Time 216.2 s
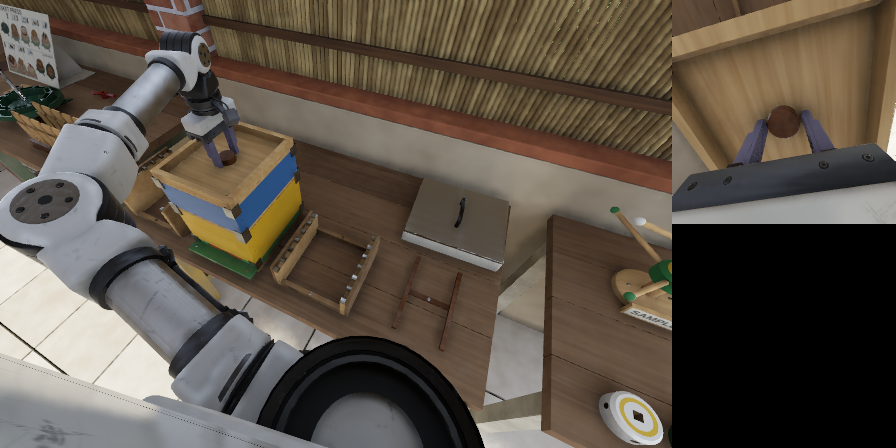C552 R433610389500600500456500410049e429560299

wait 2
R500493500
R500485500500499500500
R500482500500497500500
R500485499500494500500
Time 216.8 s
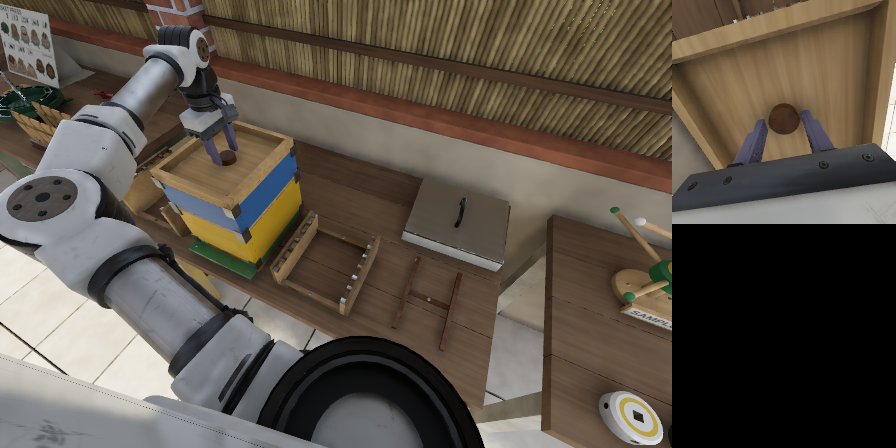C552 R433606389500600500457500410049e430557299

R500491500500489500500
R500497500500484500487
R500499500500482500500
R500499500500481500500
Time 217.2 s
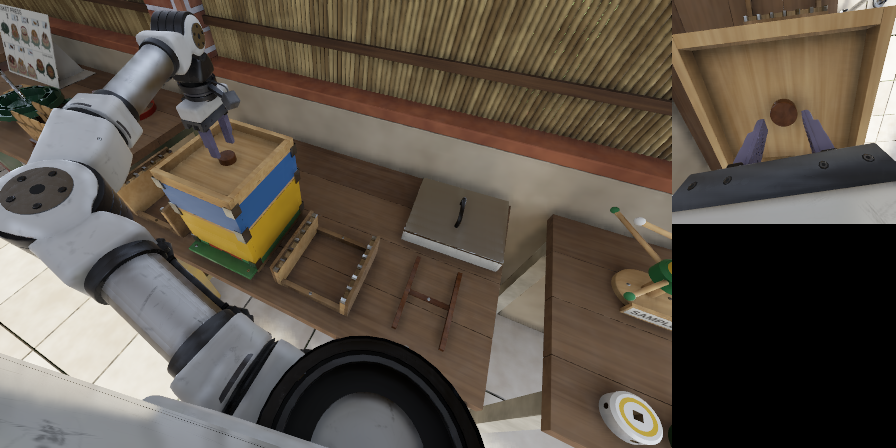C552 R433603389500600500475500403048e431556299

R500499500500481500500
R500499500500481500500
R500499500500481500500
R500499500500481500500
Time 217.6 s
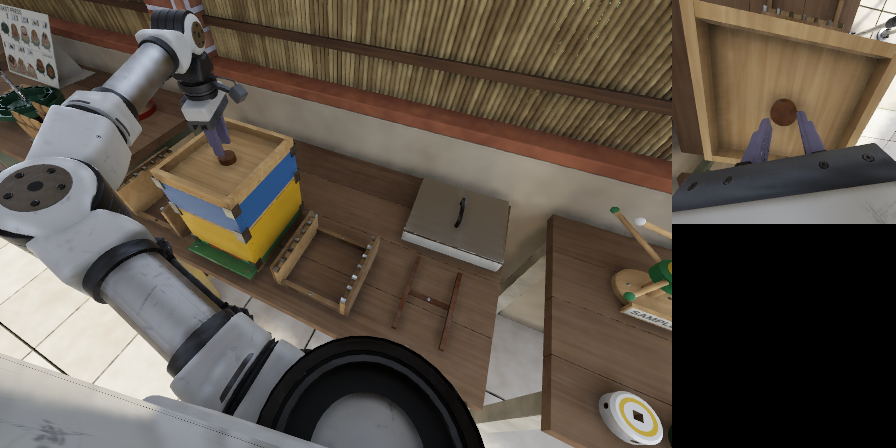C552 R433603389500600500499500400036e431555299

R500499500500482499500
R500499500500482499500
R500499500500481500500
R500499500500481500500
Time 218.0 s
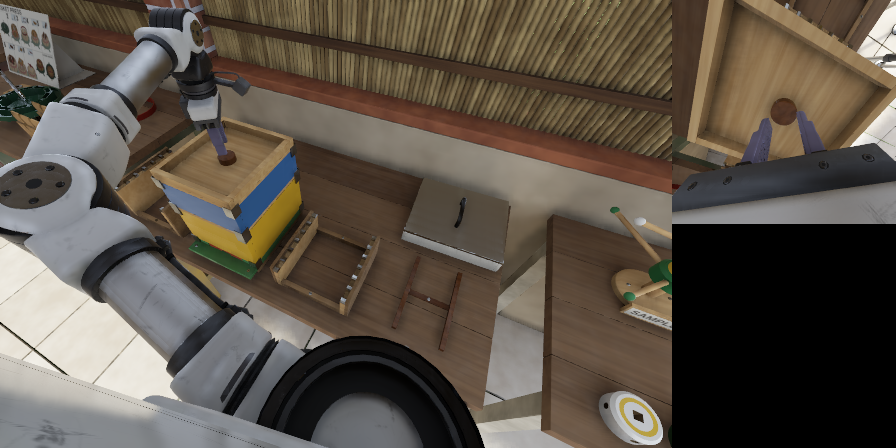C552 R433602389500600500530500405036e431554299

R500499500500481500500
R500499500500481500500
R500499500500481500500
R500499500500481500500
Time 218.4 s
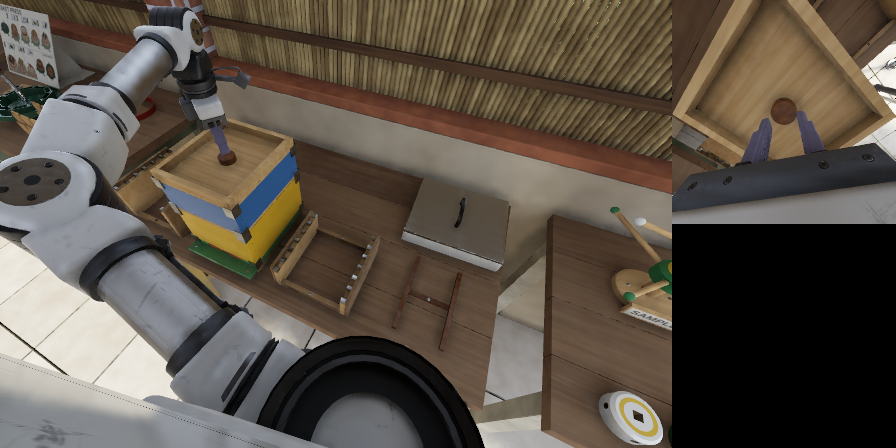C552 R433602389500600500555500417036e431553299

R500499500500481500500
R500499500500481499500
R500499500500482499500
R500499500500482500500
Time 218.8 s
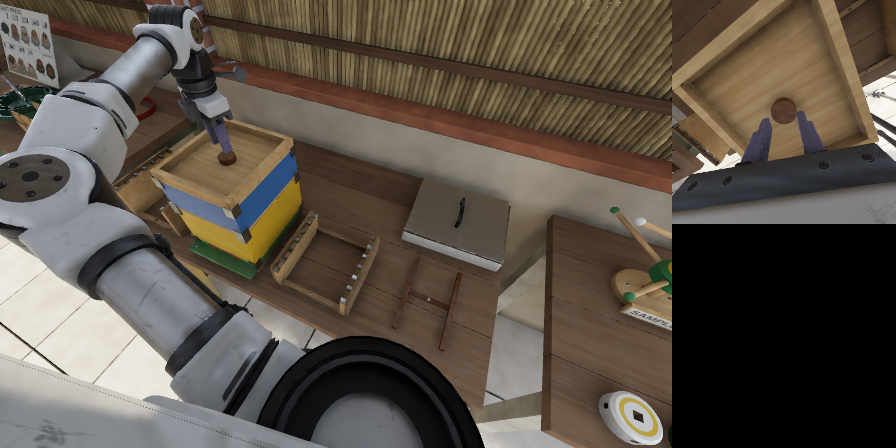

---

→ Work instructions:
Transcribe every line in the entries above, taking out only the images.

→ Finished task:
Time 216.2 s
C552 R433610389500600500456500410049e429560299

wait 2
R500493500
R500485500500499500500
R500482500500497500500
R500485499500494500500
Time 216.8 s
C552 R433606389500600500457500410049e430557299

R500491500500489500500
R500497500500484500487
R500499500500482500500
R500499500500481500500
Time 217.2 s
C552 R433603389500600500475500403048e431556299

R500499500500481500500
R500499500500481500500
R500499500500481500500
R500499500500481500500
Time 217.6 s
C552 R433603389500600500499500400036e431555299

R500499500500482499500
R500499500500482499500
R500499500500481500500
R500499500500481500500
Time 218.0 s
C552 R433602389500600500530500405036e431554299

R500499500500481500500
R500499500500481500500
R500499500500481500500
R500499500500481500500
Time 218.4 s
C552 R433602389500600500555500417036e431553299

R500499500500481500500
R500499500500481499500
R500499500500482499500
R500499500500482500500
Time 218.8 s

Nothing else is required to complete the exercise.